Do you find yourself frustrated when your children aren’t listening to you? Do you get upset when your spouse didn’t hear what you just said? Do you get into arguments with loved ones only to find out that they misunderstood what you were actually saying? If you answered ‘yes’ to any of these questions, then you may benefit from reading this article on how to communicate effectively.
There are different types of communication. Communication is key to healthy relationship building. Think about it: Life is about relationships and relationships are about communicating. Without healthy communicating, relationships (and your emotional wellness) can suffer.
There are 3 types of verbal communication: passive, aggressive and assertive.
Passive communication is a submissive way of communicating. It is unhealthy because it does not respect one’s own needs. This can lead to feelings of resentment, feeling taken advantage of, anger and mental exhaustion.
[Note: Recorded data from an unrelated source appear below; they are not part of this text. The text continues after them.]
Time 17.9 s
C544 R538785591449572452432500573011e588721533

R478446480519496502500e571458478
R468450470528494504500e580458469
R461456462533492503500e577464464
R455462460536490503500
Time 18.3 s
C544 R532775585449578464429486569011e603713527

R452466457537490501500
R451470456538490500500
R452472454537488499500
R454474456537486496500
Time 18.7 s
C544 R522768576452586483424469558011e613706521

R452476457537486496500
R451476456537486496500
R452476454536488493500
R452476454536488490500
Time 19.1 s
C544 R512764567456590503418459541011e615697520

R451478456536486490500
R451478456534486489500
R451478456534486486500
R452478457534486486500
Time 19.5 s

Aggressive communication is also unhealthy as it does not respect the other person’s needs. It is a ‘bullying’ type of communicating, a form of dominance.
Assertive communication is healthy because it is a form of communicating that respects each person’s needs, which leads to trust and comfort.
Using statements that start with “I” is a respectful way of communicating and allows you to own your feelings and thoughts. It avoids blaming and attacking someone else.
Statements like “I feel hurt when you come home 2 hours late and don’t let me know ahead of time” is more respectful and effective than an aggressive statement like “You are so inconsiderate for always being late coming home.” This is shaming and attacking, which leads to the ‘flight/fight/freeze’ function. This leads to the frontal lobe of the brain ‘shutting down’, so logic and judgment and consequences are not functioning at this time, which makes for a very ineffective conversation.
Aggressive ways of communicating can put the other person on the defensive, which also is ineffective in that the person may ‘shut down’ or attack back. When you don’t say anything that about something that is hurtful to you (being passive), then your needs are not being met which can lead to emotional stress.
There are also nonverbal ways of communication: assumptions, expectations, misunderstandings, and agreements.
A lot of heated discussions and hurt feelings can be avoided in any relationship if we set up agreements ahead of time instead of assuming or expecting someone to do something or act a certain way. For example, if you don’t want your guest smoking in the same room as your child, don’t make an assumption that the smoker knows your concerns. Otherwise, it can create an uncomfortable situation when the smoker starts smoking in front of your child. You can prevent this stress by making an agreement ahead of time for the guest to step outside to smoke.
It’s also important to be clear and honest about your intentions, and avoid being evasive with your needs, or think that the other person can ‘read your mind’. I had a client who had a hard day at work and just wanted to come home and not have to cook. She wanted her husband to take her out to dinner that night. When he got home from work, she said “I am so tired. I had such a bad day at work.” He then replied, “Oh no, why don’t you go to bed early tonight?” She got angry with his reply, wanting him to say instead “Why don’t we go out for dinner tonight to give you a break?” He didn’t know why she became upset with him. If she had just said, “I had a really hard day at work today and don’t feel like cooking. I would love it if we could just go out to eat tonight” it would have been a clearer and honest message, and stress could have been avoided.
Agreements are very effective and easy in any type of relationship and they avoid needless stress and misunderstandings. Practicing healthy ways of communicating is a valuable part of life in any situation at home, work, school, or in the community. It teaches us to be respectful of our needs and the needs of others, which creates a healthier state of mind for those who practice this way of communicating.